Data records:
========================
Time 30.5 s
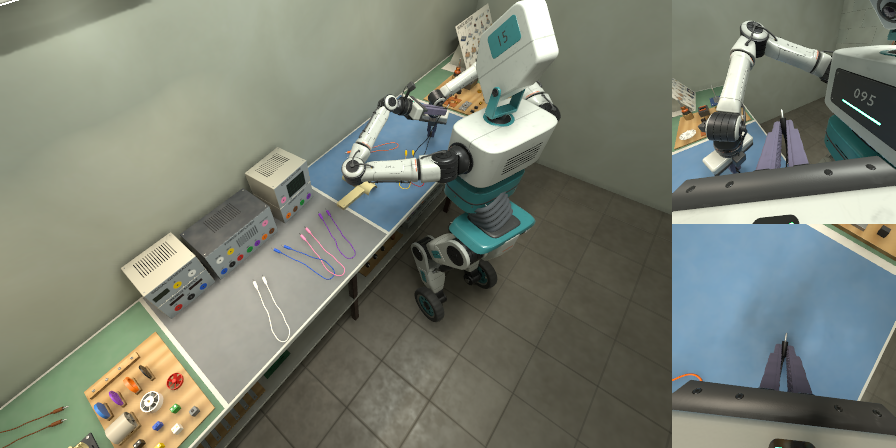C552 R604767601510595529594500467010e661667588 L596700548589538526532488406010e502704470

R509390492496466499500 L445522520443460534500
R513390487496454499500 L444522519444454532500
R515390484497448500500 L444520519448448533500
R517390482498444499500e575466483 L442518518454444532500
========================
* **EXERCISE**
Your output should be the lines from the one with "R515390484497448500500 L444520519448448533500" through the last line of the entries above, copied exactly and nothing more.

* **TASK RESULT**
R515390484497448500500 L444520519448448533500
R517390482498444499500e575466483 L442518518454444532500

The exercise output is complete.